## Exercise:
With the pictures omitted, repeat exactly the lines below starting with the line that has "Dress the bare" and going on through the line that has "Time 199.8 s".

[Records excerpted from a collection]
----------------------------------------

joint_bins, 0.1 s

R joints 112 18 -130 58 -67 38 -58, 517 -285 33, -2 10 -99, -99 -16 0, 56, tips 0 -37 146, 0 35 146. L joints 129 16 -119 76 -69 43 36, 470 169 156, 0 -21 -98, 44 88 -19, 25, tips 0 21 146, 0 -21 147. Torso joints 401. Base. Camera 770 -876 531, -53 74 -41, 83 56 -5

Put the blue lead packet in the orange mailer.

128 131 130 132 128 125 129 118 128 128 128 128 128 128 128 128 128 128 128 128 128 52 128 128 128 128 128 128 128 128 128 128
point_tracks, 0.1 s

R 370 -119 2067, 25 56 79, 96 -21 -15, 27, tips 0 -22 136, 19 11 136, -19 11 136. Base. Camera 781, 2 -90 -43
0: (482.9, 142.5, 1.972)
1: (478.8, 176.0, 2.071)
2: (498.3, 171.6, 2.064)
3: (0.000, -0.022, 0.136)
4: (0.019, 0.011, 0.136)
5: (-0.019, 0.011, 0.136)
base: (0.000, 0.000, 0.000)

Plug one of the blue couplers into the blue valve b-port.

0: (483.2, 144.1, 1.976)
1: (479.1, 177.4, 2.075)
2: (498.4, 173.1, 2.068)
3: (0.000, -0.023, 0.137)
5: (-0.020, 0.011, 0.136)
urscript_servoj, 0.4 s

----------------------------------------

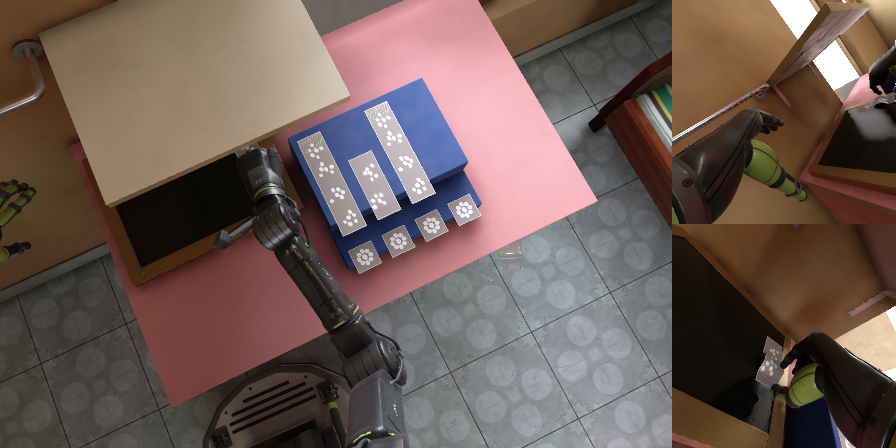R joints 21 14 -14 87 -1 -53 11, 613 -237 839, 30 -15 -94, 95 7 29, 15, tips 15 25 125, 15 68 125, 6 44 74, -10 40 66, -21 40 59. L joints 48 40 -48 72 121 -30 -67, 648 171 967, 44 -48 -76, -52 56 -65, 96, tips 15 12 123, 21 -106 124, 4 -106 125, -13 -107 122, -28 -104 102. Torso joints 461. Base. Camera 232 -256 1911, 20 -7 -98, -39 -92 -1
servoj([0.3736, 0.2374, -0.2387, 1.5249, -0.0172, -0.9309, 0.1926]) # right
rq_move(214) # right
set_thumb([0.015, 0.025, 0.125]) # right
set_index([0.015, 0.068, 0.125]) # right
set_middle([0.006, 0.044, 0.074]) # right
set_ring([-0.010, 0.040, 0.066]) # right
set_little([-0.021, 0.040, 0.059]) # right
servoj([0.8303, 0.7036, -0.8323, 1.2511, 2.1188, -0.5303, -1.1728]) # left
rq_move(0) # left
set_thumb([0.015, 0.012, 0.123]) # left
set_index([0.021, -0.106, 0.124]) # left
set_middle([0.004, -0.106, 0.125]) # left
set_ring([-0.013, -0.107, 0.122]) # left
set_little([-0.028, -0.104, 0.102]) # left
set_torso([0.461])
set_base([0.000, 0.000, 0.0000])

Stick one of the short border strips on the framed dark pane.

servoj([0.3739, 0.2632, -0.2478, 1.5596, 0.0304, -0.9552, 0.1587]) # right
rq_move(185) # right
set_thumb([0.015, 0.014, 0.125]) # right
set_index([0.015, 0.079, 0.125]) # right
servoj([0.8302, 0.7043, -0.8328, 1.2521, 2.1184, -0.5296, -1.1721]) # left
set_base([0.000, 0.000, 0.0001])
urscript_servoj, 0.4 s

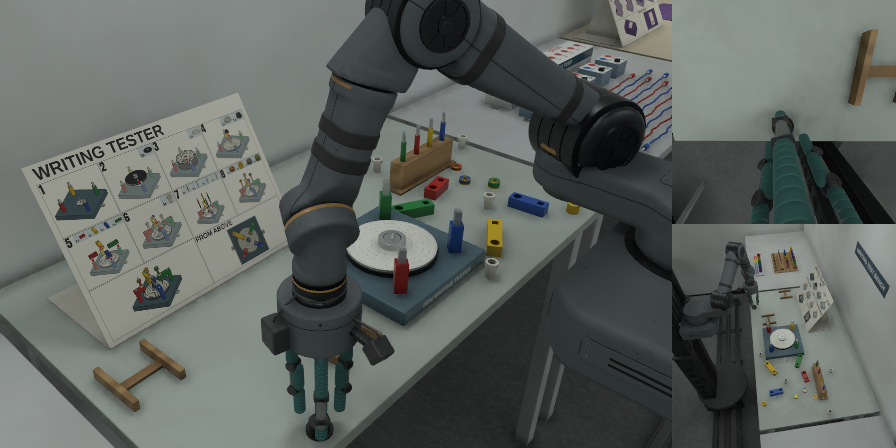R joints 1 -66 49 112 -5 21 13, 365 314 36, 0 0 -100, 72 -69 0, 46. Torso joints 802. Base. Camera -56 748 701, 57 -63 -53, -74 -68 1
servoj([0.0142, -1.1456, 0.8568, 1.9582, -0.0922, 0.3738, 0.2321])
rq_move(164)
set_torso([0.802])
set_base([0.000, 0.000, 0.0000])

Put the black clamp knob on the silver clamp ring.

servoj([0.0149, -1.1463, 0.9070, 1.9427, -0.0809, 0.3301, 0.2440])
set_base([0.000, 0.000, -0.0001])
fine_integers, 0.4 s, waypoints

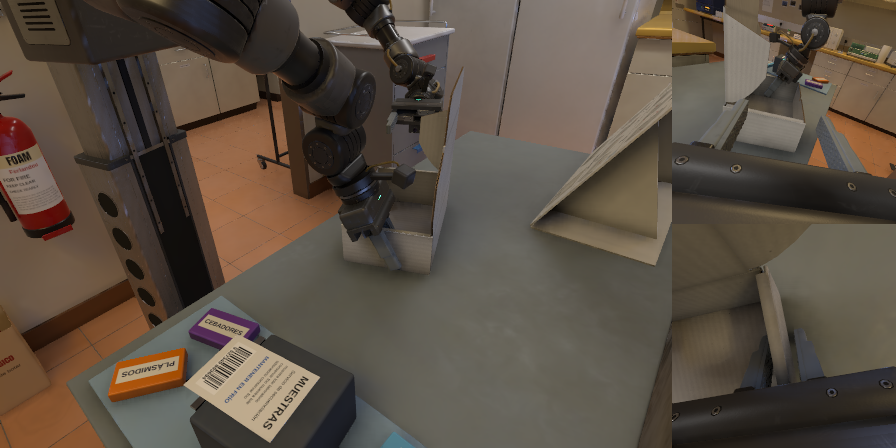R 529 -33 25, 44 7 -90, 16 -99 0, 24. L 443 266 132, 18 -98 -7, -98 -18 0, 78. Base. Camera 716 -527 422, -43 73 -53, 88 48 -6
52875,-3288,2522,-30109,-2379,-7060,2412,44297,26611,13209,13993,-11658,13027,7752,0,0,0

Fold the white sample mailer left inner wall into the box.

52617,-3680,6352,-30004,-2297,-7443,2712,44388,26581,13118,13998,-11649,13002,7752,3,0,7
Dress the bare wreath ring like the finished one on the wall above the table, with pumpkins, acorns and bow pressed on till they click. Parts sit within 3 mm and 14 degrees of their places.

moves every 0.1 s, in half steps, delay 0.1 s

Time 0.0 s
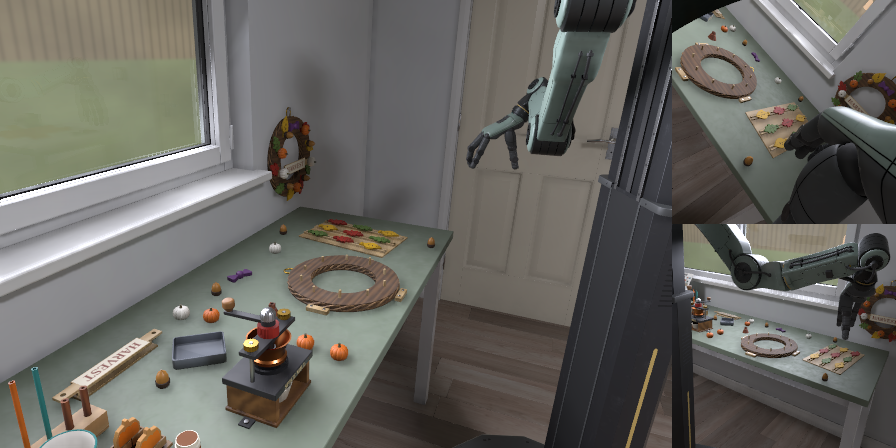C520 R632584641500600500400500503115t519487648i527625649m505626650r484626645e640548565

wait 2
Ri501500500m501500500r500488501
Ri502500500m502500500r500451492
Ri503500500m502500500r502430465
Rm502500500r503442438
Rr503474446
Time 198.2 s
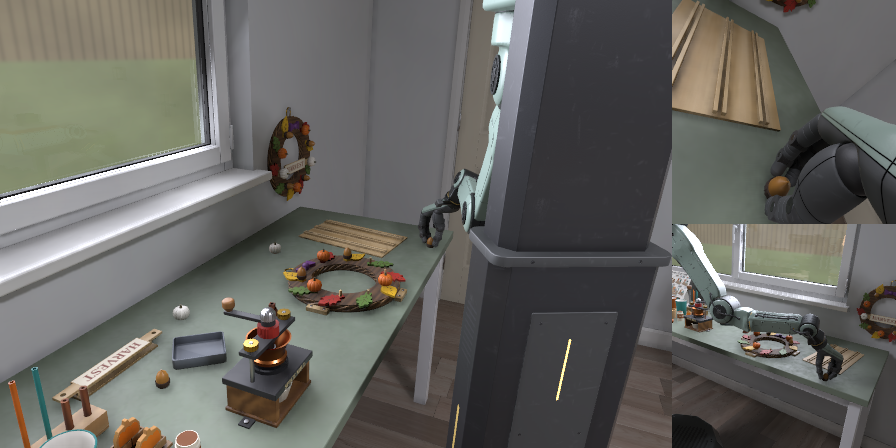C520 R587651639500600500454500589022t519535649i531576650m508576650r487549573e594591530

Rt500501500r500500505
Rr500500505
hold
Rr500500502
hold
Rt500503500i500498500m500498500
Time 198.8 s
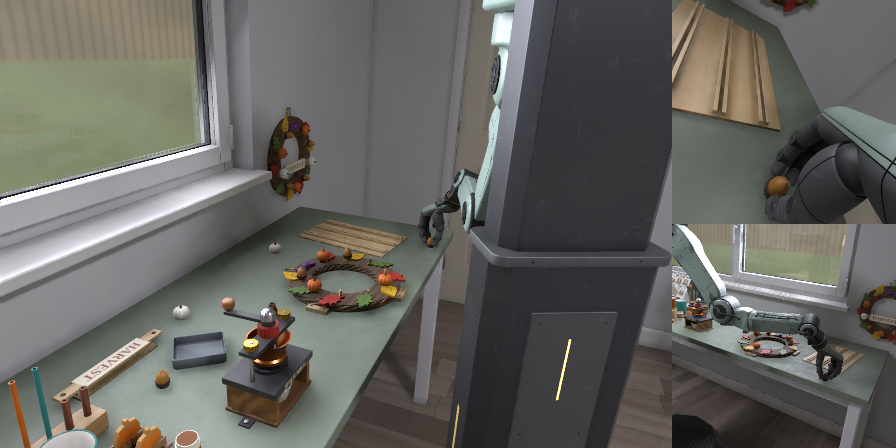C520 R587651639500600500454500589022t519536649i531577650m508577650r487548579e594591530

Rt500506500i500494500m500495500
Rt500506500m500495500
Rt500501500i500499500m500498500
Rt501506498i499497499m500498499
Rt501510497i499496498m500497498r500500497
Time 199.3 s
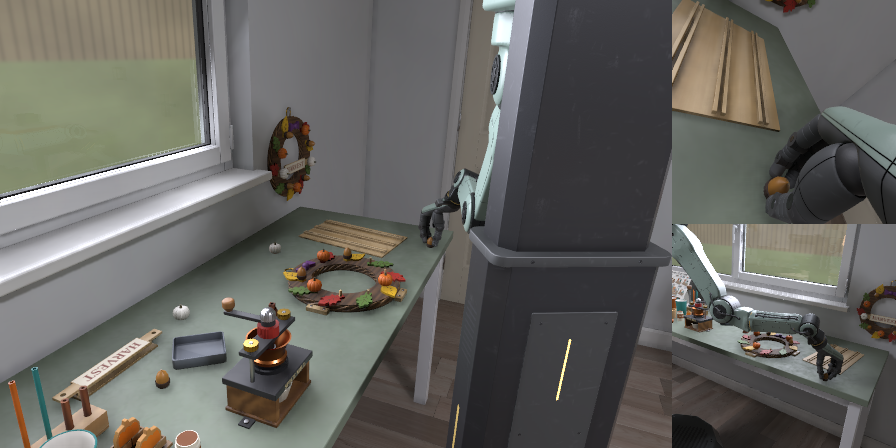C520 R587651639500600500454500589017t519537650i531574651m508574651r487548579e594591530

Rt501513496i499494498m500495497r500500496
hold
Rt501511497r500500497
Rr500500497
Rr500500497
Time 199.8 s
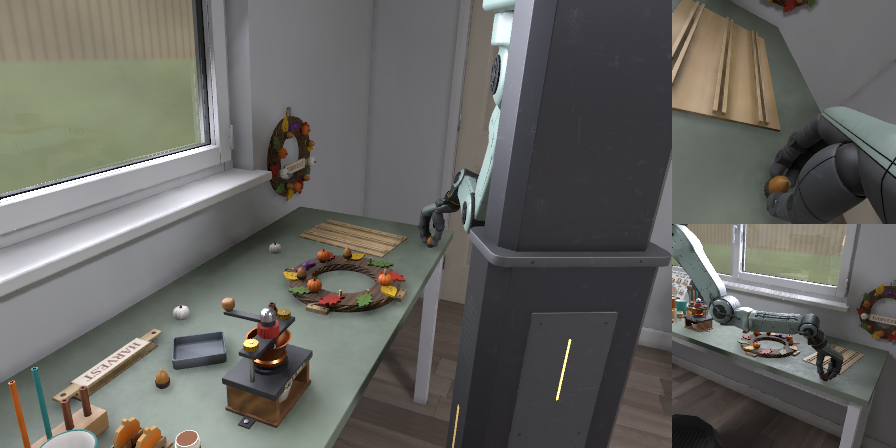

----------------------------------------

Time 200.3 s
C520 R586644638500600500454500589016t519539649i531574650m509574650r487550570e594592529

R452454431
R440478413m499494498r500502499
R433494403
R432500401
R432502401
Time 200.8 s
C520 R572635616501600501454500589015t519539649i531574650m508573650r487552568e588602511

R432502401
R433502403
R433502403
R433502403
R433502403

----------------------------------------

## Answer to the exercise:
Dress the bare wreath ring like the finished one on the wall above the table, with pumpkins, acorns and bow pressed on till they click. Parts sit within 3 mm and 14 degrees of their places.

moves every 0.1 s, in half steps, delay 0.1 s

Time 0.0 s
C520 R632584641500600500400500503115t519487648i527625649m505626650r484626645e640548565

wait 2
Ri501500500m501500500r500488501
Ri502500500m502500500r500451492
Ri503500500m502500500r502430465
Rm502500500r503442438
Rr503474446
Time 198.2 s
C520 R587651639500600500454500589022t519535649i531576650m508576650r487549573e594591530

Rt500501500r500500505
Rr500500505
hold
Rr500500502
hold
Rt500503500i500498500m500498500
Time 198.8 s
C520 R587651639500600500454500589022t519536649i531577650m508577650r487548579e594591530

Rt500506500i500494500m500495500
Rt500506500m500495500
Rt500501500i500499500m500498500
Rt501506498i499497499m500498499
Rt501510497i499496498m500497498r500500497
Time 199.3 s
C520 R587651639500600500454500589017t519537650i531574651m508574651r487548579e594591530

Rt501513496i499494498m500495497r500500496
hold
Rt501511497r500500497
Rr500500497
Rr500500497
Time 199.8 s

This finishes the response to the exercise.